Rating band names based on their accuracy:

(I keep updating this list so check back later)

The Beatles: 3/10. None of these people are beetles, they’re just a bunch of fruity guys from Liverpool with matching haircuts

(Edit: changed from 0/10 to 3/10 because John Lennon beat his wife)

Pink Floyd: 4/10. There is not a single person named Floyd in the band, but some of the members do arguably look kinda pink

Nirvana: 10/10. Getting high and listening to Nirvana is roughly what I imagine actual nirvana to be like

Foo Fighters: either 0/10 or 10/10. I have never seen foo in real life so either they’re pretending to fight a problem that doesn’t exist or they’re doing an absolutely fantastic job of fighting it

The Eagles: 0/10. Same as the Beatles, there is not a single eagle in this band. The name is misleading and we have all been lied to

Queen: 6/10. Partial points for Freddie Mercury

Led Zeppelin: 0/10. I don’t think any of these guys have ever even seen a zeppelin, let alone one made of lead.

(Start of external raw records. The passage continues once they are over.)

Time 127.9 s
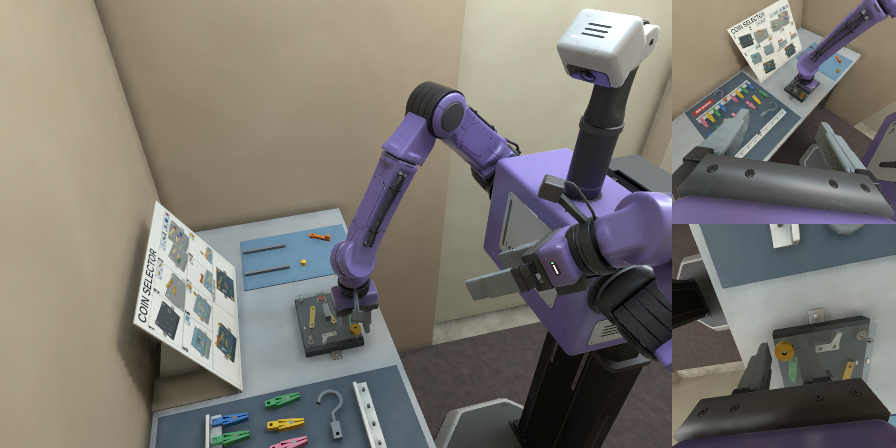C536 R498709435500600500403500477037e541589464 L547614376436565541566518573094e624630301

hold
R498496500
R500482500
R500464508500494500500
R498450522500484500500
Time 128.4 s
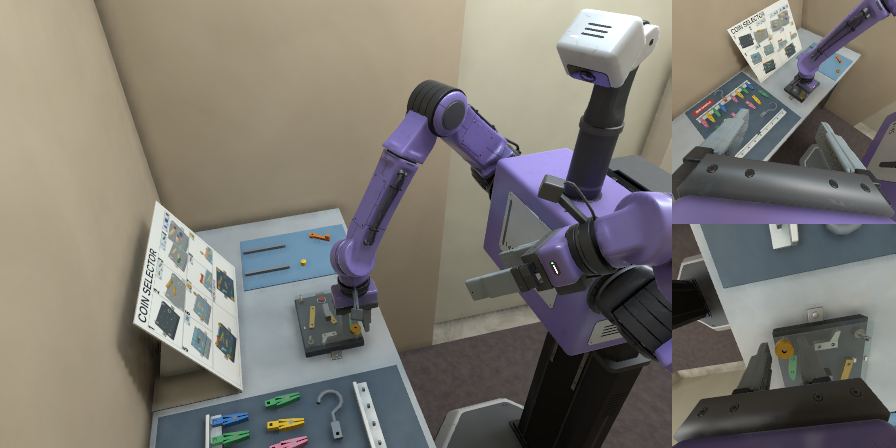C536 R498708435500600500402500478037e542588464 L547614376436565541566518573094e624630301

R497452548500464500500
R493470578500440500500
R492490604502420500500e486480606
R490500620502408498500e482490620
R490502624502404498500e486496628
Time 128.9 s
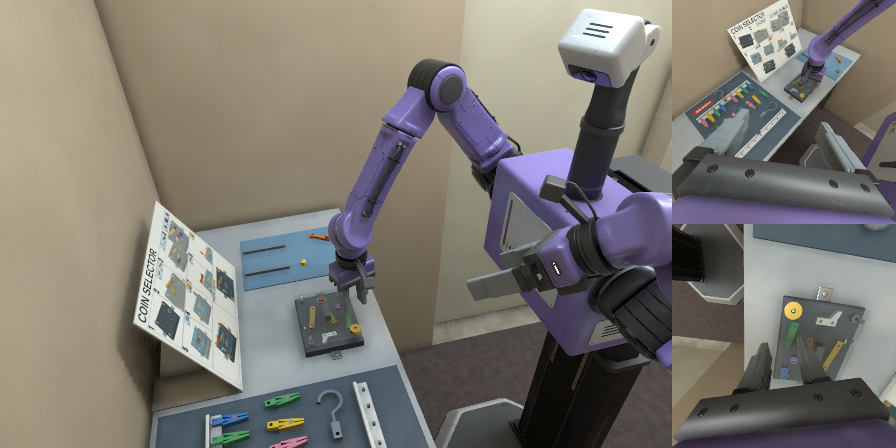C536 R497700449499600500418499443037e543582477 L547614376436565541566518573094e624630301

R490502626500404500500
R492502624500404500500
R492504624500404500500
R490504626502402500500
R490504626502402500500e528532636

A lead balloon would crash faster than my hopes and dreams

The Rolling Stones: 3/10. There is not a single stone in this band. Some points added because I’m pretty sure they rolled quite a few

U2: 0/10. Despite what the name says, I am not a member of this band

Metallica: 9/10. Naming a metal band “Metallica” is like naming your dog “doggy”

Red Hot Chili Peppers: 2/10. These guys are not chili peppers. They’re not even that hot, let alone red hot

Guns N’ Roses: 0/10. How the fuck could a gun or a flower play music

Backstreet Boys: ?/10. Depends entirely on their current given location

Simon and Garfunkel: 10/10. No notes

The Doors: 1/10. Jim Morrison is kinda shaped like a door tho

Chicago: 4/10. The number of people in this band does not come even remotely close to the population of Chicago. Points added because it originated in Chicago

Earth, wind, and fire: 2/10. This is even more innacurate than Chicago. Points added because wind instruments were often used

Def Leppard: 3/10. There is not a single leopard in this band. Some of the members are probably kinda deaf by now tho

The Beach Boys: ?/10. Accuracy depends entirely on location

The Black Eyed Peas: 6/10. Not sure what the hell an ‘eyed pea’ is but the black part is pretty accurate

Imagine Dragons: ?/10. Depends entirely on whether or not they’re thinking about dragons.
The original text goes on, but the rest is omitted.